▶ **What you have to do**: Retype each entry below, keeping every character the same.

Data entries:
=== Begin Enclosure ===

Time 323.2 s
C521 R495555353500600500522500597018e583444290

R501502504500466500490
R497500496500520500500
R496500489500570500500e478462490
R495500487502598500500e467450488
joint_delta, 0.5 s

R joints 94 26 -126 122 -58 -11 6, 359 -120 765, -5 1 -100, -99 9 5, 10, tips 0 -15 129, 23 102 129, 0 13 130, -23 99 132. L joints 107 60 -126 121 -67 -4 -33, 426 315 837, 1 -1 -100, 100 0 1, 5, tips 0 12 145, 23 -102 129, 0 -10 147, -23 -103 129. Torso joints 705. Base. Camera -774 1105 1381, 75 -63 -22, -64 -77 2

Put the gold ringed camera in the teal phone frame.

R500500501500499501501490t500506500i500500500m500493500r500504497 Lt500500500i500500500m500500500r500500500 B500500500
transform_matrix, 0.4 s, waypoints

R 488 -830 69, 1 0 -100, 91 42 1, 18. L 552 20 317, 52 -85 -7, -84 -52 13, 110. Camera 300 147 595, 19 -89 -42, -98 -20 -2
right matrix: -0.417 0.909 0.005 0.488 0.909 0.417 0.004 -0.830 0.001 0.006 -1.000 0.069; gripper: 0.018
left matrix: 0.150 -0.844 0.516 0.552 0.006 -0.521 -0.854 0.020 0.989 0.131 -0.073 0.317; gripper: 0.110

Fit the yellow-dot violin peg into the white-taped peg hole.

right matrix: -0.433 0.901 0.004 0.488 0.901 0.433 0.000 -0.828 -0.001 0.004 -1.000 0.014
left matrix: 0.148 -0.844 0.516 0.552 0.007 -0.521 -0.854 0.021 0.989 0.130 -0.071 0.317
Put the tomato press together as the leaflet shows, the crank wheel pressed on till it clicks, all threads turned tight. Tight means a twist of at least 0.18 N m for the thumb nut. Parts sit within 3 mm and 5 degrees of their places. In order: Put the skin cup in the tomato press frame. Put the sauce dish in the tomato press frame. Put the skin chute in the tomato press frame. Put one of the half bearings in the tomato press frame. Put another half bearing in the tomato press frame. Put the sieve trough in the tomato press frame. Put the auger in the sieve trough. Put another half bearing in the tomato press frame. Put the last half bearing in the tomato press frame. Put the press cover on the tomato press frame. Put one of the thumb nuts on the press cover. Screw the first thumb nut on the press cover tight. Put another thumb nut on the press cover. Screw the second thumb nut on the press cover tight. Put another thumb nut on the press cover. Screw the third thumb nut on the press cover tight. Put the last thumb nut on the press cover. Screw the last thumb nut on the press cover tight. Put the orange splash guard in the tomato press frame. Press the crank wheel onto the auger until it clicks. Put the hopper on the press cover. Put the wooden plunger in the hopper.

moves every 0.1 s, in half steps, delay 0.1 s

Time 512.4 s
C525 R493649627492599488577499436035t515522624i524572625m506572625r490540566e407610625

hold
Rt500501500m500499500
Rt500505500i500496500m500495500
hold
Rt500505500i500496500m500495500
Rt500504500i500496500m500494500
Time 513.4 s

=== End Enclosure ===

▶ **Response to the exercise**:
Time 323.2 s
C521 R495555353500600500522500597018e583444290

R501502504500466500490
R497500496500520500500
R496500489500570500500e478462490
R495500487502598500500e467450488
joint_delta, 0.5 s

R joints 94 26 -126 122 -58 -11 6, 359 -120 765, -5 1 -100, -99 9 5, 10, tips 0 -15 129, 23 102 129, 0 13 130, -23 99 132. L joints 107 60 -126 121 -67 -4 -33, 426 315 837, 1 -1 -100, 100 0 1, 5, tips 0 12 145, 23 -102 129, 0 -10 147, -23 -103 129. Torso joints 705. Base. Camera -774 1105 1381, 75 -63 -22, -64 -77 2

Put the gold ringed camera in the teal phone frame.

R500500501500499501501490t500506500i500500500m500493500r500504497 Lt500500500i500500500m500500500r500500500 B500500500
transform_matrix, 0.4 s, waypoints

R 488 -830 69, 1 0 -100, 91 42 1, 18. L 552 20 317, 52 -85 -7, -84 -52 13, 110. Camera 300 147 595, 19 -89 -42, -98 -20 -2
right matrix: -0.417 0.909 0.005 0.488 0.909 0.417 0.004 -0.830 0.001 0.006 -1.000 0.069; gripper: 0.018
left matrix: 0.150 -0.844 0.516 0.552 0.006 -0.521 -0.854 0.020 0.989 0.131 -0.073 0.317; gripper: 0.110

Fit the yellow-dot violin peg into the white-taped peg hole.

right matrix: -0.433 0.901 0.004 0.488 0.901 0.433 0.000 -0.828 -0.001 0.004 -1.000 0.014
left matrix: 0.148 -0.844 0.516 0.552 0.007 -0.521 -0.854 0.021 0.989 0.130 -0.071 0.317
Put the tomato press together as the leaflet shows, the crank wheel pressed on till it clicks, all threads turned tight. Tight means a twist of at least 0.18 N m for the thumb nut. Parts sit within 3 mm and 5 degrees of their places. In order: Put the skin cup in the tomato press frame. Put the sauce dish in the tomato press frame. Put the skin chute in the tomato press frame. Put one of the half bearings in the tomato press frame. Put another half bearing in the tomato press frame. Put the sieve trough in the tomato press frame. Put the auger in the sieve trough. Put another half bearing in the tomato press frame. Put the last half bearing in the tomato press frame. Put the press cover on the tomato press frame. Put one of the thumb nuts on the press cover. Screw the first thumb nut on the press cover tight. Put another thumb nut on the press cover. Screw the second thumb nut on the press cover tight. Put another thumb nut on the press cover. Screw the third thumb nut on the press cover tight. Put the last thumb nut on the press cover. Screw the last thumb nut on the press cover tight. Put the orange splash guard in the tomato press frame. Press the crank wheel onto the auger until it clicks. Put the hopper on the press cover. Put the wooden plunger in the hopper.

moves every 0.1 s, in half steps, delay 0.1 s

Time 512.4 s
C525 R493649627492599488577499436035t515522624i524572625m506572625r490540566e407610625

hold
Rt500501500m500499500
Rt500505500i500496500m500495500
hold
Rt500505500i500496500m500495500
Rt500504500i500496500m500494500
Time 513.4 s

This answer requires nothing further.